3 maneras creativas de abordar el estrés laboral.

Existen múltiples factores que en la actualidad generan estrés en el trabajo. Constantemente estamos expuestos a una dinámica laboral cada vez más exigente. Por motivos muy diversos e incluso de acuerdo a la naturaleza de las responsabilidades asignadas, el estrés tiende a expresarse a nivel sintomático tan diverso como los eventos que lo producen.

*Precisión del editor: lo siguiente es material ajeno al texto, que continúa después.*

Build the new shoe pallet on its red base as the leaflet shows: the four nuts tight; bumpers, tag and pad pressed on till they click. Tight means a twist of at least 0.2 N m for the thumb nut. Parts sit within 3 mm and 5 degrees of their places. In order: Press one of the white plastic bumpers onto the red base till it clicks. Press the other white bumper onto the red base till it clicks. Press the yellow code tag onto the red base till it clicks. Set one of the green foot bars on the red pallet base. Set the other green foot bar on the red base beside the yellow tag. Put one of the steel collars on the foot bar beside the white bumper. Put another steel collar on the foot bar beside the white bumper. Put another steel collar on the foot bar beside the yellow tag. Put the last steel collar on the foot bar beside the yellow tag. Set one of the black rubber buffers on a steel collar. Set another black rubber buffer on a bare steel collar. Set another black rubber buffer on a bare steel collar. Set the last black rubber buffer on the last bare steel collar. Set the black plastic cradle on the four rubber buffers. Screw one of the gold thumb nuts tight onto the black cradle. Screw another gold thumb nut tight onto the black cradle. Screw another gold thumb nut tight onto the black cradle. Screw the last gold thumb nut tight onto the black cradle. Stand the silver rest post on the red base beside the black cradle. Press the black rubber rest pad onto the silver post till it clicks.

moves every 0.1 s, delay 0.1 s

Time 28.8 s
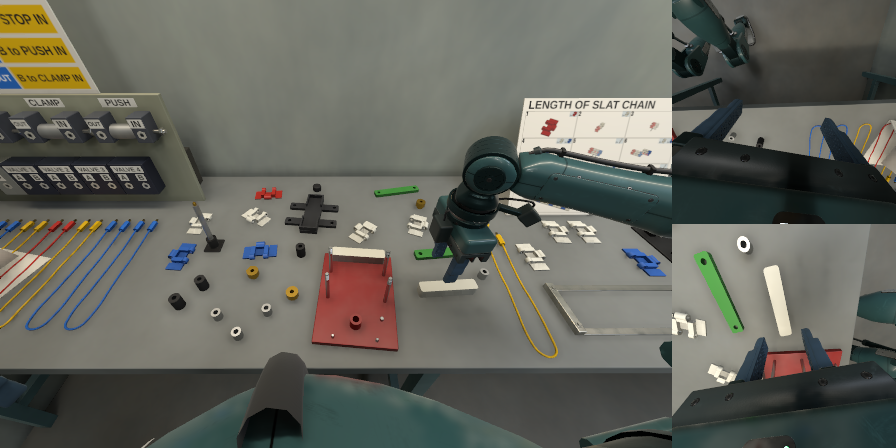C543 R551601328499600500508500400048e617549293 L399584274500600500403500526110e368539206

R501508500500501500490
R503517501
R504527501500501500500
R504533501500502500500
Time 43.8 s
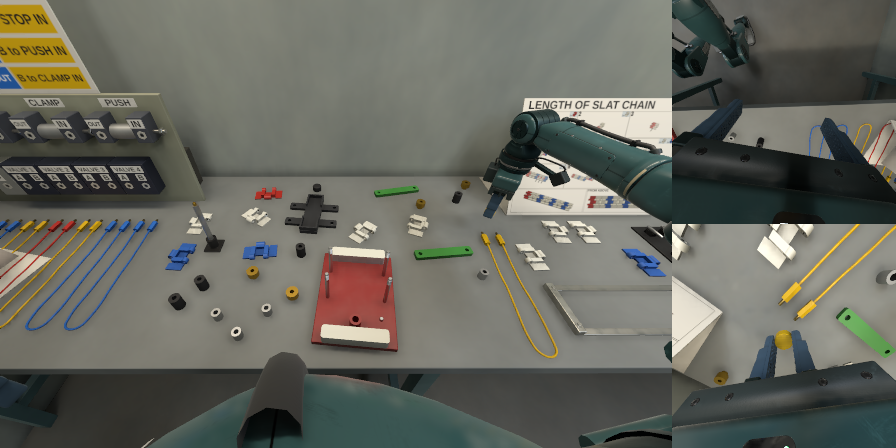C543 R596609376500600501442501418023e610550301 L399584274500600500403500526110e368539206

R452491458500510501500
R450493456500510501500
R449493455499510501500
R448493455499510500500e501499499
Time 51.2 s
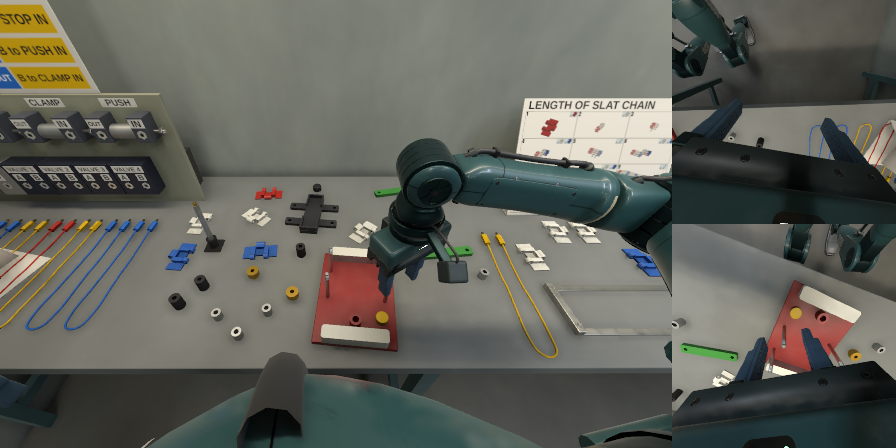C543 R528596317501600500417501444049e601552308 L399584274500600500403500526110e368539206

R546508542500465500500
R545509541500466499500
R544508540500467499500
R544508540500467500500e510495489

Algunos de los síntomas más comunes del estrés laboral en ambientes de cambio, transición e incertidumbre son:

  1. A nivel cognitivo-subjetivo: preocupación , dificultad para decidir, concentrarse y dormir, pensamientos negativos sobre uno mismo y de nuestra actuación ante otros, temor a la pérdida del control, dificultades para pensar, estudiar o concentrarse.
  2. A nivel fisiológico: sudoración, tensión muscular, taquicardia, dolores de cabeza, mareo, náuseas,
  3. A nivel motriz: evasión, fumar, comer o beber en exceso, intranquilidad motora (movimientos repetitivos, rascarse, tocarse, tartamudear, llorar, parálisis,

Estos síntomas son consecuencia de “eventos disparadores” y de la “exposición directa” a situaciones que generan en la persona altos niveles de ansiedad. Las situaciones y disparadores más comunes del estrés laboral son:

  • Exceso y falta de trabajo
  • Ausencia de una descripción clara del trabajo.
  • Falta de reconocimiento o recompensa por un buen rendimiento laboral.
  • Responsabilidades múltiples con poca delegación de autoridad y toma de decisiones.
  • Jefes, homólogos o supervisados que no cooperan ni apoyan.
  • Inseguridad en el empleo por poca estabilidad en la posición.
  • Sentimientos de inadecuación en función de la edad, el género, la raza, el origen étnico o la religión.
  • Exposición a la violencia, acoso sexual e intimidaciones.
  • Condiciones de trabajo físico desagradables o peligrosas.
  • No tener oportunidad de demostrar capacidad u otras competencias personales.

Si puedes reconocer alguno de ellos, sin duda no te estás desempeñando como quisieras en tu trabajo.  Para afrontar el estrés, debes hallar sin más rodeos una solución que de salida a ese malestar. Existen tres maneras creativas de abordar el estrés laboral:

  1. Recrea mentalmente la situación estresante, por ejemplo: imaginando una respuesta autodesafiante y posible que te liberé del evento estresante. Los ejercicios de visualización son de gran utilidad para sensibilizarte y exponerte gradualmente al estímulo estresante. Visualízate realizando una hazaña habilidosa que resulte ideal para confrontar a la persona que te genera malestar y estrés.
  2. Escribe todo lo que te gustaría decirle a las personas que te causan estrés a la manera de un guión o diálogo y actúalo.

Lo importante de todo esto es que vuelvas a sentir una relativa autoconfianza que te coloque en mejor posición para abordar la acción.